Understanding Reference Intakes

You may be familiar with the term Guideline Daily Amount, or GDA, that used to appear on food labels. This has been replaced by Reference Intake, or RI, but the basic principle is the same. Reference Intakes are useful guidelines about the approximate daily amount of particular nutrients and energy required for a healthy diet. These requirements can vary from person to person, but RIs give a useful indication of how much the average person needs.

The contribution the energy and nutrients (fats, saturated fats, salt and sugars) in the food or drink make towards the daily Reference Intakes is provided as a percentage. This information gives an indication of how a particular food or drink fits into your daily diet. For example the label below, taken from a box of apple pies, shows that each pie will provide you with 19.2g sugars, which represents 21% of your RI for sugars(or about a fifth of an adults RI for sugars).

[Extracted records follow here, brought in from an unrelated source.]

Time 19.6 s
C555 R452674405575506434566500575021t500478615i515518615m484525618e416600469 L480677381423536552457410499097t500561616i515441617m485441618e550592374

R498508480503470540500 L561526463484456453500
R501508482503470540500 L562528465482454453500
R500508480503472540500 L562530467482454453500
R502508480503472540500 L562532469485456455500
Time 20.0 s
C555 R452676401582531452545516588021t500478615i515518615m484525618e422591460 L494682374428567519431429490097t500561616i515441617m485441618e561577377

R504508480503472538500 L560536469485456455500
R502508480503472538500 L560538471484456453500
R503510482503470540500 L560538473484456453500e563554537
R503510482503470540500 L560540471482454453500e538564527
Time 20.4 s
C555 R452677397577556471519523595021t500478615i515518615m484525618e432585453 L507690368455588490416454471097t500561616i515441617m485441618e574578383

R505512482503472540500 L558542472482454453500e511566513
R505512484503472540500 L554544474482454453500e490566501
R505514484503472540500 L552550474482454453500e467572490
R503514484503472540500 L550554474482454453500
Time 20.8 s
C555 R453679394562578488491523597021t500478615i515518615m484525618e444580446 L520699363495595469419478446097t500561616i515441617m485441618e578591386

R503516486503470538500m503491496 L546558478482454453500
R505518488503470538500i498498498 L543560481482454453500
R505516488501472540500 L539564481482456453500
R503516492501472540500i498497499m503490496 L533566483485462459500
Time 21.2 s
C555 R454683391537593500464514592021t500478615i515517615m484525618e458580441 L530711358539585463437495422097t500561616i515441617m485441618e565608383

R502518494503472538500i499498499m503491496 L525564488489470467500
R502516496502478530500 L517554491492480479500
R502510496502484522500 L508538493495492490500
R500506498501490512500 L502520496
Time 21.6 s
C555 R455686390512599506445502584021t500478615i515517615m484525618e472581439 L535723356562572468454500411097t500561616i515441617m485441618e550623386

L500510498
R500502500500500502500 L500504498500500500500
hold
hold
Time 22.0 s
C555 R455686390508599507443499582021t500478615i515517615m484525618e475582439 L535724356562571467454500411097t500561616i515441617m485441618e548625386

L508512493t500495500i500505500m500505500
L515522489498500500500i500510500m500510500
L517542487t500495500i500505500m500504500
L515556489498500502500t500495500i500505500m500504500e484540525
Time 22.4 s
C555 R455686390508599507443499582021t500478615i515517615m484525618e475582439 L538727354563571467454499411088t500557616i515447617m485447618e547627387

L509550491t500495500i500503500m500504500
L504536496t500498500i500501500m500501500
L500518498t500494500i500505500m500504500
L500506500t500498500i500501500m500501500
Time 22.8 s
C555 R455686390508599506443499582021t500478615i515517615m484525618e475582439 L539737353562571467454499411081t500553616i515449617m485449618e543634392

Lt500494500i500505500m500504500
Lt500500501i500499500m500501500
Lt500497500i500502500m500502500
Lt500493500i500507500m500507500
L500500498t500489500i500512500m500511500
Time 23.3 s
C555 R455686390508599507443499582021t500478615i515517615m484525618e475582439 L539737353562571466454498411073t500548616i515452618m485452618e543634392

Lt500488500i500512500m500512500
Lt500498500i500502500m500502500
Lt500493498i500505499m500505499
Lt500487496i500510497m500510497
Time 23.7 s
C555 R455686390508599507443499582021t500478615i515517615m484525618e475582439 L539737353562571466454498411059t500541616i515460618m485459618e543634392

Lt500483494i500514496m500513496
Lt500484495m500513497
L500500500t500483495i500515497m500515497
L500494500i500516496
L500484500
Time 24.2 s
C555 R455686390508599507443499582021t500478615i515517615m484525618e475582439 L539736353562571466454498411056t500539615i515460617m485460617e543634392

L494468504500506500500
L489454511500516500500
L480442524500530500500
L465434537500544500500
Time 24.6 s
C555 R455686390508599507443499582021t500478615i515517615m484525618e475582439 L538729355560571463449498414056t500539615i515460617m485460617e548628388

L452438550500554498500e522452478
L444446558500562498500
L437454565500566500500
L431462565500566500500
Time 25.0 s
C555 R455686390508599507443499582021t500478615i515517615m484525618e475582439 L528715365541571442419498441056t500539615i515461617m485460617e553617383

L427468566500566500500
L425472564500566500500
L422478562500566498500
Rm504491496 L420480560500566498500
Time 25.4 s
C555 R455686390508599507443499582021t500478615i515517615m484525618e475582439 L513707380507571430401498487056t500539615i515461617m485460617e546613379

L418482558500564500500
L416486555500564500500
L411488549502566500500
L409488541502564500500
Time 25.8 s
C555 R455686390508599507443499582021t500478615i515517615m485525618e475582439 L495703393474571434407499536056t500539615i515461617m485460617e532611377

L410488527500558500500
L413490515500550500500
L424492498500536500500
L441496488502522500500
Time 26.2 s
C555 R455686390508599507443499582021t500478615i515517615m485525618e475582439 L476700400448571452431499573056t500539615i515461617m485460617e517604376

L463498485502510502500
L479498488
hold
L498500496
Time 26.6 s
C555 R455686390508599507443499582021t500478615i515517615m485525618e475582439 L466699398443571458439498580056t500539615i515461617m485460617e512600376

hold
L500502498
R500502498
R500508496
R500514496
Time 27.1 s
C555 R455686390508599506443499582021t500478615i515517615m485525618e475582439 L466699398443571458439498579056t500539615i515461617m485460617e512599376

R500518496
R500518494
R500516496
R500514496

Some examples of front-of-pack nutrition labels

Front of Pack Nutrition Label Example 1

Front of Pack Label example 2

Date Labelling

Most foods and drinks must be marked with either a ‘Use By’ date or ‘Best Before’ date. These dates are dependent on the correct storage of that product – see storage information below.

A ‘Use By’ date is about food safety and is used on foods that go off quickly, such as raw meat or fish, cooked sliced meats and dairy products. Food should not be eaten after its use by date as it may not be safe even if it looks and smells fine.


A ‘Best Before’ date is about food quality rather than food safety, so after this date expires the food will not be harmful, but its flavour, colour or texture might begin to deteriorate.

Storage Information

Follow any instructions on packets and tins e.g. 'keep refrigerated', 'store in a cool and dry place', 'refrigerate after opening', 'not suitable for freezing'.

If the instructions say 'once opened, use within …days', it is important to follow this information – even if means using the food before the end of the date shown on the label.

Remember to check your fridge temperature – it should be below 5°C (use a fridge thermometer).